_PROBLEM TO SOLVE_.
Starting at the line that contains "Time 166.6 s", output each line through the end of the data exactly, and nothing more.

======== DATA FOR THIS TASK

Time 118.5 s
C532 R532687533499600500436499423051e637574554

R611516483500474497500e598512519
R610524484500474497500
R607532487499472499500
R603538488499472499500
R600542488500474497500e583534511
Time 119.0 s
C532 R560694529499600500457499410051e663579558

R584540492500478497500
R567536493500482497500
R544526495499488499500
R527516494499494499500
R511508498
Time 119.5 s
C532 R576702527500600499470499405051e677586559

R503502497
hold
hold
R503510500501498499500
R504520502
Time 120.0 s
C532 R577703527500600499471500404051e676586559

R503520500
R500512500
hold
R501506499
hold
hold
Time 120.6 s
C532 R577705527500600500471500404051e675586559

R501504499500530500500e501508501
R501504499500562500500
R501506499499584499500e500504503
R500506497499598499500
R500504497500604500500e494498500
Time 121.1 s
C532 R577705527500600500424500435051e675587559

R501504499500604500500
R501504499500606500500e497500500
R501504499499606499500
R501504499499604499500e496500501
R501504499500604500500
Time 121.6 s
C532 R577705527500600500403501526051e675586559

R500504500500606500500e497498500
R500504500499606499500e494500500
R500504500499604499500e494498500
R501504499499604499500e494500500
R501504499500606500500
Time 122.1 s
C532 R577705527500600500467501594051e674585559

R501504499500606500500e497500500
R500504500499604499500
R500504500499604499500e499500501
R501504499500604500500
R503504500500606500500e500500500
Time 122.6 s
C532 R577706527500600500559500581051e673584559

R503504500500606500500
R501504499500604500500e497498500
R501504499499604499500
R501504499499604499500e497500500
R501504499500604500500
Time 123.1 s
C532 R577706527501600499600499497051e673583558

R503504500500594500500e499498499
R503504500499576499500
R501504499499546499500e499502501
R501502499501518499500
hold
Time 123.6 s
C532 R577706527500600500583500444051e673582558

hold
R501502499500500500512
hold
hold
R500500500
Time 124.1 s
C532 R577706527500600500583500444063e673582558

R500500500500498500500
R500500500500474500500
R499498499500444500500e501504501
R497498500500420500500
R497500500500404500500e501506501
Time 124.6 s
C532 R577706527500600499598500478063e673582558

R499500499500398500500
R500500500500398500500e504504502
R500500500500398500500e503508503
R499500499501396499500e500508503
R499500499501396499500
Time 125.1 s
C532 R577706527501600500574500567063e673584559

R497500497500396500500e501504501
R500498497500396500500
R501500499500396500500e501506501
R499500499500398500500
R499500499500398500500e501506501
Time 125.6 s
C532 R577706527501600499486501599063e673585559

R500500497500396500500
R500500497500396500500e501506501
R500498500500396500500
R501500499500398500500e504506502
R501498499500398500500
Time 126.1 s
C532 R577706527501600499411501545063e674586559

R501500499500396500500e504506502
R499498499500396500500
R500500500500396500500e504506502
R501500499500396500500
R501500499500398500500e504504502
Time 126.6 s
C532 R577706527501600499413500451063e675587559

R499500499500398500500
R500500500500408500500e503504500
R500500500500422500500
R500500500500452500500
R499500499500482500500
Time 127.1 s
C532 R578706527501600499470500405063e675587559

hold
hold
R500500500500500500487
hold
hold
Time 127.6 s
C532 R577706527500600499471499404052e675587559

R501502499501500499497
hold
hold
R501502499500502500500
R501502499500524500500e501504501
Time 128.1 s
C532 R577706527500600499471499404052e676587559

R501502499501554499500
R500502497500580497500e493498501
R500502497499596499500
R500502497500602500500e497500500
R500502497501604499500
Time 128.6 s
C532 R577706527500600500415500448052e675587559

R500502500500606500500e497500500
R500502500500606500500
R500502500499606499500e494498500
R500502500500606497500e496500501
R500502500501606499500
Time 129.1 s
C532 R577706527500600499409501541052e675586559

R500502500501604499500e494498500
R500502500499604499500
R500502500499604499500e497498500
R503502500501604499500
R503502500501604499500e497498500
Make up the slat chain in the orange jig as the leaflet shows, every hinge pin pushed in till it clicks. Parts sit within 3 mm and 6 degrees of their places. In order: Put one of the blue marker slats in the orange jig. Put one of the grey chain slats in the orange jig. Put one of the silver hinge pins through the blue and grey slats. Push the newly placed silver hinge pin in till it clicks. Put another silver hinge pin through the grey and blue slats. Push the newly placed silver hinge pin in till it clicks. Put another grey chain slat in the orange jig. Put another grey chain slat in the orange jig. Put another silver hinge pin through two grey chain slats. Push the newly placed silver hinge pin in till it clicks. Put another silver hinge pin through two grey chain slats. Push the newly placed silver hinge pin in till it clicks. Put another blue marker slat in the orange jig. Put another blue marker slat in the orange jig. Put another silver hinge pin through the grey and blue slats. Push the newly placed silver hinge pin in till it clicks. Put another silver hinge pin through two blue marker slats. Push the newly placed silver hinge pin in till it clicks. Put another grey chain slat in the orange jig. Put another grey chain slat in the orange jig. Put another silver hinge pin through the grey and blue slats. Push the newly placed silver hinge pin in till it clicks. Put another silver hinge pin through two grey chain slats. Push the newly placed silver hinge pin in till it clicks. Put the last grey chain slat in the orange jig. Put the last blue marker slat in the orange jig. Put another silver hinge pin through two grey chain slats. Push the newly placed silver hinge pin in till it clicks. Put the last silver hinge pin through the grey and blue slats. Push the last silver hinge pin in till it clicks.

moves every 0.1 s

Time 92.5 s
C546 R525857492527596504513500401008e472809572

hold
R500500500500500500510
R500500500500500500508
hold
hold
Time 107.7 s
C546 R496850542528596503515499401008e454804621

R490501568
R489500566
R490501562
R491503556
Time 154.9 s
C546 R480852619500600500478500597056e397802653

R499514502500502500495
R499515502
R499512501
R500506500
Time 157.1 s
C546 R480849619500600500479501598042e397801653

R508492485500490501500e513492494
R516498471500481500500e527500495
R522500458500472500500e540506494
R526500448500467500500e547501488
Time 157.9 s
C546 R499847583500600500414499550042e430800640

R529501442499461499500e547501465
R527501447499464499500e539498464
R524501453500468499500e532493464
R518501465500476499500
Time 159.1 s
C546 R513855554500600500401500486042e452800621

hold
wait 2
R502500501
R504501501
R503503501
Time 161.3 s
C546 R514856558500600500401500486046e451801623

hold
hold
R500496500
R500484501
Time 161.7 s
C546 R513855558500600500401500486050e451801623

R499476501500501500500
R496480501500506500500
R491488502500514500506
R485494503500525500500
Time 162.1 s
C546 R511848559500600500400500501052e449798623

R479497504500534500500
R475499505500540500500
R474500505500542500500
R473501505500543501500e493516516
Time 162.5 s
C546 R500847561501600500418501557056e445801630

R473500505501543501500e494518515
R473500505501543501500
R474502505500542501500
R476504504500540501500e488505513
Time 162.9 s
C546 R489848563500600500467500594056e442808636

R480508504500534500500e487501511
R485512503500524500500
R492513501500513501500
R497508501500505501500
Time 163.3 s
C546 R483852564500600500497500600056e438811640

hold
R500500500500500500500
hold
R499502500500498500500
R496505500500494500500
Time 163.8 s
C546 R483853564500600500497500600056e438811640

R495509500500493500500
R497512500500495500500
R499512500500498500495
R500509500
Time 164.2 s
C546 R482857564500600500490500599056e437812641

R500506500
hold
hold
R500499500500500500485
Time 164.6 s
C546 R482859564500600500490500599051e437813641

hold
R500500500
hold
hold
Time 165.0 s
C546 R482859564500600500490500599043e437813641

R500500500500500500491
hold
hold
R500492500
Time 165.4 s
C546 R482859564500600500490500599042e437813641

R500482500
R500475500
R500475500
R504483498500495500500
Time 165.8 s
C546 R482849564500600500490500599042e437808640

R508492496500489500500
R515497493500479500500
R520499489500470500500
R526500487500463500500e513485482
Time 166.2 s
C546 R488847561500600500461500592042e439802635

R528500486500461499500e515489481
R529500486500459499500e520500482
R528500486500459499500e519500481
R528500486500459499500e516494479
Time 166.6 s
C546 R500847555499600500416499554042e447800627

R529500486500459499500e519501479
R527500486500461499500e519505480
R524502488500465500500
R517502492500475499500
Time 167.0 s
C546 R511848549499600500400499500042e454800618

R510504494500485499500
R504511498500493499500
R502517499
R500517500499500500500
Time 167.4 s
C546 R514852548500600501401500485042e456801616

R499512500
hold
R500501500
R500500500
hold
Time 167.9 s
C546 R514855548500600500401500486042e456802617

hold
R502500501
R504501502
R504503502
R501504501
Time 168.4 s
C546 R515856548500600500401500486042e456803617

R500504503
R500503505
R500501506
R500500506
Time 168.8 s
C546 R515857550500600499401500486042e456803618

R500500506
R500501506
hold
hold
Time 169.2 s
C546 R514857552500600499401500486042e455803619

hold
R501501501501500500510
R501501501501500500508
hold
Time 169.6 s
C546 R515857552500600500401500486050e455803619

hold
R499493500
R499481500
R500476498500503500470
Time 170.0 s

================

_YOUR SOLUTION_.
Time 166.6 s
C546 R500847555499600500416499554042e447800627

R529500486500459499500e519501479
R527500486500461499500e519505480
R524502488500465500500
R517502492500475499500
Time 167.0 s
C546 R511848549499600500400499500042e454800618

R510504494500485499500
R504511498500493499500
R502517499
R500517500499500500500
Time 167.4 s
C546 R514852548500600501401500485042e456801616

R499512500
hold
R500501500
R500500500
hold
Time 167.9 s
C546 R514855548500600500401500486042e456802617

hold
R502500501
R504501502
R504503502
R501504501
Time 168.4 s
C546 R515856548500600500401500486042e456803617

R500504503
R500503505
R500501506
R500500506
Time 168.8 s
C546 R515857550500600499401500486042e456803618

R500500506
R500501506
hold
hold
Time 169.2 s
C546 R514857552500600499401500486042e455803619

hold
R501501501501500500510
R501501501501500500508
hold
Time 169.6 s
C546 R515857552500600500401500486050e455803619

hold
R499493500
R499481500
R500476498500503500470
Time 170.0 s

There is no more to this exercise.